RU2818236C1 - Culvert - Google Patents

Abstract

FIELD: construction.

SUBSTANCE: invention relates to road, railway and hydraulic engineering and can be used in construction of earth embankments of motor roads, railways and earth dams of hydraulic systems. Culvert contains located in embankment (1) on base (2) pipe culvert (3) with inlet and outlet heads (4), linear drainage (12), rigidly fixed with outlet head and communicating with it reservoir (6) with heat-insulated bottom, arranged in recess (7) of embankment (1) slope, wherein reservoir (6) comprises water discharge tube (9) with elbow spillway (11) over linear drainage (12) composed of involute surface with segmented baffles (10) arranged there inside.

EFFECT: increased operational reliability and durability of the culvert.

1 cl, 1 dwg

Description

The invention relates to the field of road, railway and hydraulic engineering construction and can be used in the construction of soil embankments of roads, railways and soil dams of hydraulic engineering systems.

A culvert structure in a road embankment is known, containing the body of the embankment, a culvert with inlet and outlet heads placed on the foundation, and slabs for strengthening the slope of the embankment at the outlet of the pipe (see Gibshman M.E., Dedukh I.E. “Bridges and structures on highways”, Fig. 16.1, p. 247; M. Transport, 1981).

The disadvantage of this culvert is that under the pressure mode of the watercourse in the pipe, the soil of the embankment is washed away, which leads to deformation of the culvert and its further destruction.

The closest thing to the claimed invention is a culvert containing a culvert, inlet and outlet heads placed on the foundation, paving the riverbed with rock fill (see http://cyberpedia.su/15xe3ao.html, Fig. 4.2).

The disadvantage of the culvert is that on the existing watercourse in the pipe, watering and erosion of the embankment slopes occurs.

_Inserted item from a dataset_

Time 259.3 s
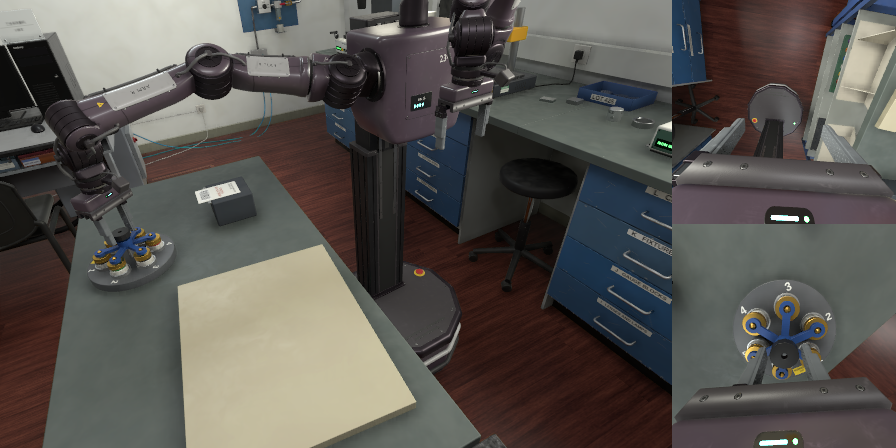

In addition, when there is an active watercourse, the channel paving is flooded, especially at the outlet head, and therefore, in winter, the paving freezes and turns into a monolith, destroyed by the forces of frost heaving.

The technical objective of the proposed invention is to increase the operational reliability and durability of the culvert.

This goal is achieved due to the fact that in the known design of a culvert containing a culvert, inlet and outlet heads and linear drainage, the structure is equipped with a tank rigidly fixed to the outlet head and communicating with it with a heat-insulated bottom, located in a niche of the embankment slope, while the tank contains a drainage pipe made in the form of an involute surface, inside of which there are segment partitions with a knee spillway above the linear drainage.

The device is illustrated by a drawing showing a cross-section of the culvert.

The culvert includes a culvert 3 located in the embankment 1, on the base 2, with an inlet and outlet head 4, located on the foundation 5, a container 6, rigidly attached to the outlet head 4, located in a niche 7 of the embankment 1, a heat insulator 8 connected to the container 6 a drainage pipe 9, made in the form of an involute surface, on the inner surface of which along its length there are damping segment partitions 10 installed perpendicular to the flow movement, with an elbow spillway 11, under which a linear drainage 12 is located. The segment partitions are installed in increments of 1.0÷ 1.5 m.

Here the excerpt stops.